Tony Beber Sardinha (TBS) – Acredito e espero que sim. Notamos dados muito positivos que reforçam essa afirmação. A tecnologia atual permite uma interação por vídeo de boa qualidade, o que não era possível uns anos atrás, e temos de aproveitar esta realidade. Se os eventos fossem presenciais, por exemplo, as dificuldades de locomoção, as restrições de trânsito de pessoas e os custos envolvidos tornariam a participação muito mais limitada. Nos nossos webinars, por exemplo, tivemos um contingente de participantes de lugares como o Irã, que sofrem restrição para conseguir visto para alguns países do mundo onde se realizam grandes congressos acadêmicos, como os Estados Unidos. O próprio aplicativo Zoom não tem o Irã na lista de países do seu menu de inscrição! Nossos colegas iranianos precisavam escolher a opção 'other' na ficha para conseguir participar. Isso porque o Zoom é uma empresa norte-americana e o governo dos EUA impõe sanções econômicas a esse e a outros países. Quando eu tracei um mapa dos participantes dos webinars, também vi que muitos vinham de países conhecidos, mas de lugares distantes dentro desses países, fora das grandes cidades. Isso tudo sem falar que os webinars são gratuitos, o que democratiza ainda mais a participação.

JPUC – Ganhou-se diversidade e amplitude, então?
TBS – Certamente. Além destes fatores que levantei, percebo que colocamos novas possibilidades na “rota dos encontros acadêmicos virtuais” com nossos eventos online do Lael. Acabei de participar como palestrante convidado de um evento na Colômbia, por exemplo, que é um país que não associávamos à “rota dos encontros acadêmicos”, antes da pandemia, mas que graças à adoção da modalidade virtual, está fazendo parte.

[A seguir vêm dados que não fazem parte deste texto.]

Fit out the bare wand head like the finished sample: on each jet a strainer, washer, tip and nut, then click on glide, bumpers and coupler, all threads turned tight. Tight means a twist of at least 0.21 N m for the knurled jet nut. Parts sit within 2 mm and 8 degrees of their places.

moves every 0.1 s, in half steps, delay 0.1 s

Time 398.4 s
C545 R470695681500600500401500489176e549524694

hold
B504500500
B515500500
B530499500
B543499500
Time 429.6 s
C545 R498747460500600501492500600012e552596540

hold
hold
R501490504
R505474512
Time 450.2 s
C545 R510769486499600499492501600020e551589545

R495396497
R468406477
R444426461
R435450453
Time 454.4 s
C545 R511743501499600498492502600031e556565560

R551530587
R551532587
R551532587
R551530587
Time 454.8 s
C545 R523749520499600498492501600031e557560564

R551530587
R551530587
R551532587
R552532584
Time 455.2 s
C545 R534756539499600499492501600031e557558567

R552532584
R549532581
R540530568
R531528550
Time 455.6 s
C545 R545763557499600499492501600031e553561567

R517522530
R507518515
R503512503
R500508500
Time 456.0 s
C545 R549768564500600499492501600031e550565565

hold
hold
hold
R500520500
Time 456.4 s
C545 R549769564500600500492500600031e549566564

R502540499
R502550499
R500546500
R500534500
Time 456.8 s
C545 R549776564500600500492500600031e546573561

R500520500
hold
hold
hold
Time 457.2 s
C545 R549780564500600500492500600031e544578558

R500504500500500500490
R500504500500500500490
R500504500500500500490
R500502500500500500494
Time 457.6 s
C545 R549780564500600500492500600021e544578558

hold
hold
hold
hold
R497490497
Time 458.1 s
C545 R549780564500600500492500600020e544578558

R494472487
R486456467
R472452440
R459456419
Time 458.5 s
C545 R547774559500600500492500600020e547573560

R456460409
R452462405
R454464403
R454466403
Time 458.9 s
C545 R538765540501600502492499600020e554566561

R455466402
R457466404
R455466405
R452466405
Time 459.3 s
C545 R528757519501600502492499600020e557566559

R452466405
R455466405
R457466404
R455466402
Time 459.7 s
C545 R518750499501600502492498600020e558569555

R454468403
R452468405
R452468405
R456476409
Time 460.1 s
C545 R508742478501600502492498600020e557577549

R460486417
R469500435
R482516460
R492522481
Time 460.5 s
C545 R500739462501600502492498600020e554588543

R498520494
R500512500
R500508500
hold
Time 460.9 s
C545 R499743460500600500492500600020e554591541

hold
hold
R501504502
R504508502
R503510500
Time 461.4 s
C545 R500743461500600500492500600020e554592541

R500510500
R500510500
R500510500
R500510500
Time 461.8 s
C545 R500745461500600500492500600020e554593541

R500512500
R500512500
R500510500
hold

JPUC – Em que medida tudo o que havia sido construído antes da pandemia teve peso no quadro atual de eventos acadêmicos?
TBS – Notei que o sucesso dos webinars veio em boa medida de redes de pesquisas já criadas presencialmente, ao longo de muitos anos, por meio de viagens de nossos professores e alunos para o exterior, e também de convidados estrangeiros para a PUC-SP. Isso nos abriu as portas para podermos receber resposta positiva aos convites que fizemos a tantos pesquisadores. Então, se de um lado os eventos online abriram muitas oportunidades de ampliação de contato, por outro as redes de pesquisa criadas presencialmente nos deram o cacife necessário para dar credibilidade aos eventos online.

JPUC – O sr. já estava acostumado a fazer participações internacionais em eventos, via tecnologia? O que acha da experiência, muito diferente da presencial?
TBS – Eu, particularmente, não estava acostumado às plataformas online. Já havia usado o Zoom em curso da PUC-SP para permitir que membros do grupo de pesquisa que moram em lugares distantes, e mesmo no exterior, pudessem acompanhar a aula. Sinceramente, não havia gostado muito da experiência, por problemas de conexão, mas isso foi há um ano ou mais, quando a tecnologia não estava tão desenvolvida. Atualmente, acho a experiência de participar remotamente de congressos interessante, mas não tão rica e marcante quanto a participação em pessoa. As relações humanas são muito importantes no meio acadêmico-científico. Pode não parecer, mas são. Muitas amizades são criadas e mantidas por meio dos congressos. Conheci muita gente nesses encontros presenciais, desde professores e alunos a vendedores e promotores de livros, porteiros, ajudantes, secretários, enfim trabalhadores das Universidades. O momento mais estranho em um evento online, a meu ver, é a despedida: você faz sua apresentação, o anfitrião agradece, você retribui e em seguida desligam-se as câmeras... acabou. É muito frio... Nos encontros presenciais, você tem todo um lado social. A despedida da apresentação dá início a um novo contato, a um jantar, um lanche, um café, e nesses encontros sociais são criados os laços que marcam as relações acadêmico-científicas. Sem falar na riqueza do ato de viajar e conhecer outros lugares e outras culturas.